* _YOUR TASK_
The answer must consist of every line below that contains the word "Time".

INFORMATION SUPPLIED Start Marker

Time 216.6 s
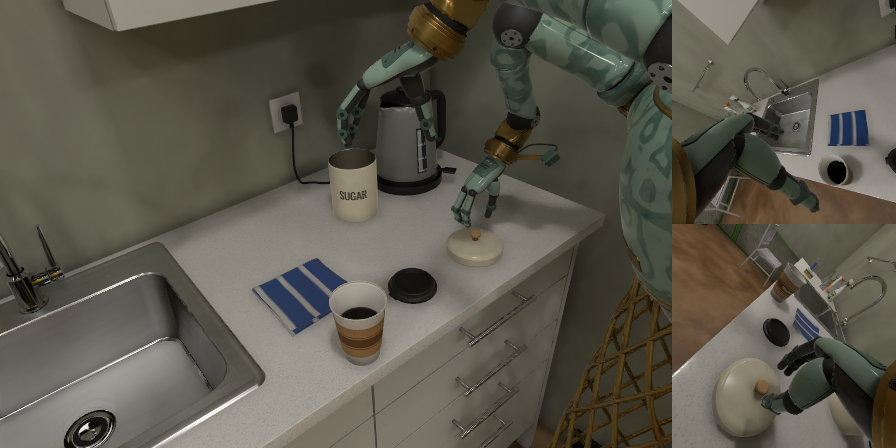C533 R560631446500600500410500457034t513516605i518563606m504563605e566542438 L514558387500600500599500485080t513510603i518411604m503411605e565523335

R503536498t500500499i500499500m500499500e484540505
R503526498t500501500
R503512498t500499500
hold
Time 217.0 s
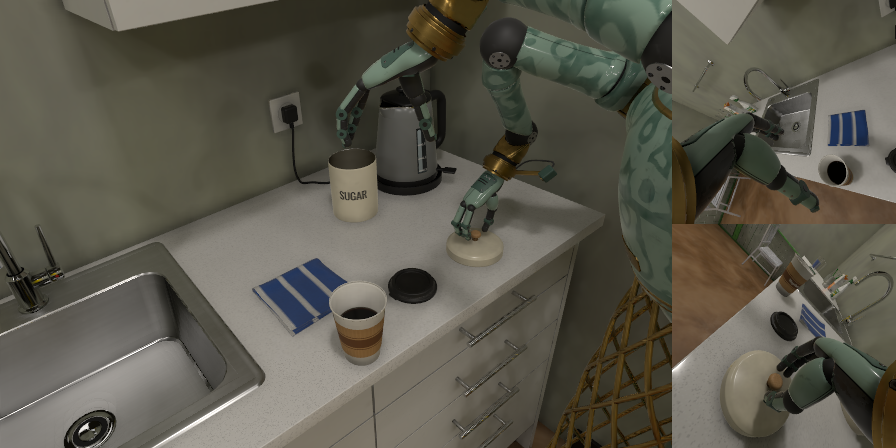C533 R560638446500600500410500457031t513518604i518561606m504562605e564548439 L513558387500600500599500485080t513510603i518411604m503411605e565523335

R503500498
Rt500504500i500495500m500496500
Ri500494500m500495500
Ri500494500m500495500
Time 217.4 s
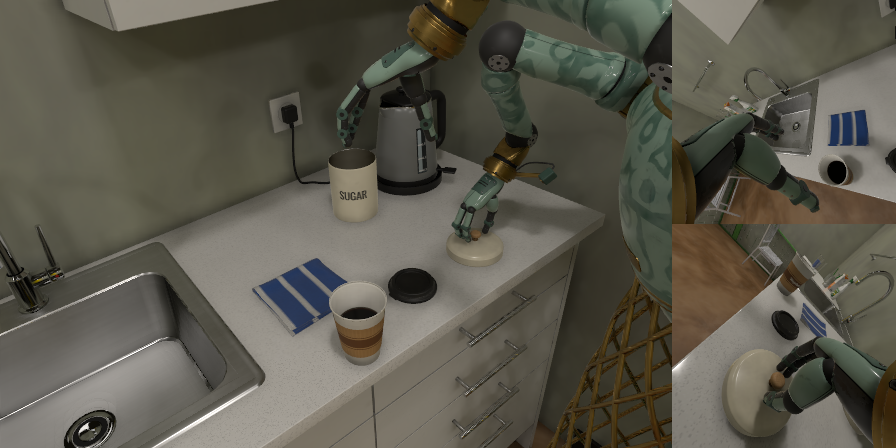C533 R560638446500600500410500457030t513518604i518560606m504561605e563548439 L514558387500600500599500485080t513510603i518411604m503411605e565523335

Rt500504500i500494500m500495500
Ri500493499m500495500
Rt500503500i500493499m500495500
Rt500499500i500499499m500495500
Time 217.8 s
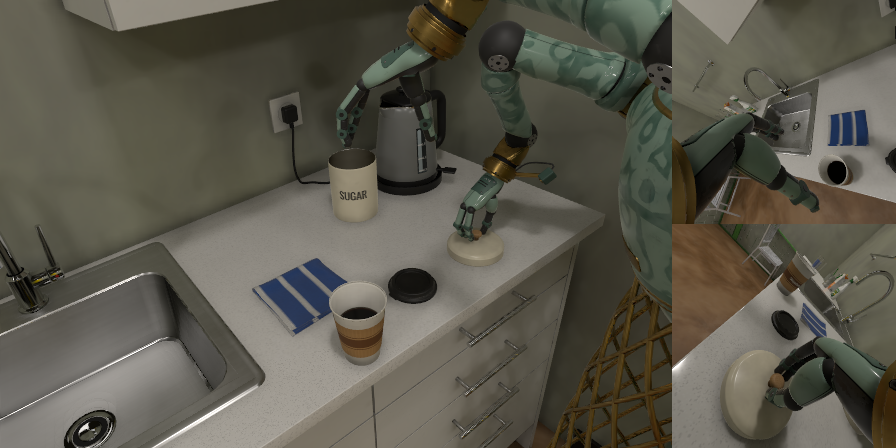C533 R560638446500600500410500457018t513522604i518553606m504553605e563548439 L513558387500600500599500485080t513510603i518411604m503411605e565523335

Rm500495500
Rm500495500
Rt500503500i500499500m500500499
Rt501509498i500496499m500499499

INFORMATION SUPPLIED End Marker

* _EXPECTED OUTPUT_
Time 216.6 s
Time 217.0 s
Time 217.4 s
Time 217.8 s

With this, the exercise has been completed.